AWS is the most mature platform with the broadest service selection and the largest ecosystem of third-party tools and integration partners. It is the default choice for organisations without a strong existing relationship with Microsoft or Google. Azure is the natural fit for organisations deep in the Microsoft ecosystem: Windows Server, Active Directory, MSSQL, Office 365. The integration between Azure and Microsoft's enterprise tools is tighter than what AWS or GCP offers, and licensing benefits for existing Microsoft customers are meaningful. GCP has the strongest managed data and analytics services (BigQuery, Dataflow, Vertex AI) and is worth considering for organisations where data processing and AI are central workloads.

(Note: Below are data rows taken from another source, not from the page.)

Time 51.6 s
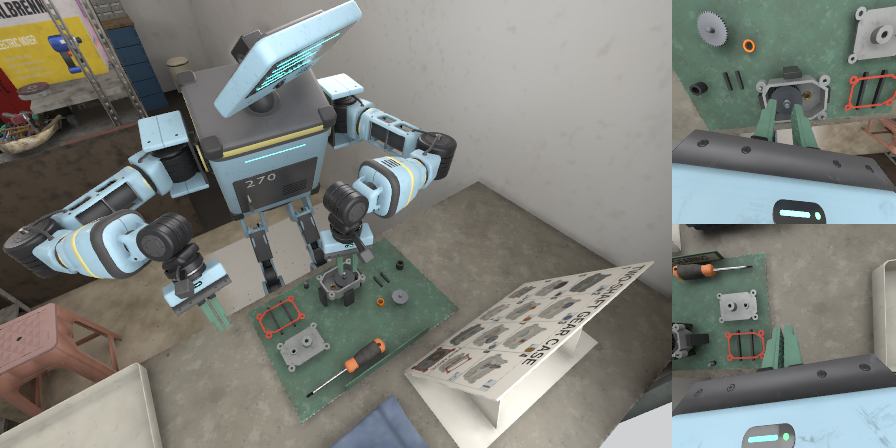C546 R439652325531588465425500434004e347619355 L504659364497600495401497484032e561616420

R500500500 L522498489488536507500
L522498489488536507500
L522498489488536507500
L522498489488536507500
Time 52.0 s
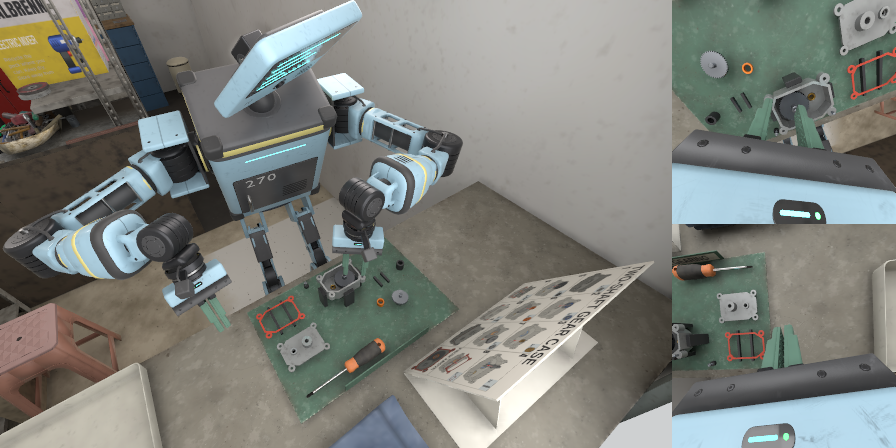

We assess your existing infrastructure, team expertise, existing licensing agreements, and primary use cases before recommending a platform. The recommendation is based on what fits your situation, not our familiarity.
For most migrations, taking systems offline for the full migration duration is not acceptable. We use phased migration and cutover strategies that minimise downtime. For applications, we run source and destination in parallel during a validation period and switch traffic when confidence is high, then decommission the source. For databases, we use replication: the destination database receives an ongoing stream of changes from the source until the cutover moment, at which point the replication lag is typically seconds. The cutover window -- when write traffic switches from source to destination -- is planned for the lowest-traffic period and is measured in minutes, not hours. The specific cutover strategy depends on your application architecture, acceptable downtime window, and business criticality. We design and document the cutover plan before migration starts and dry-run it in a staging environment.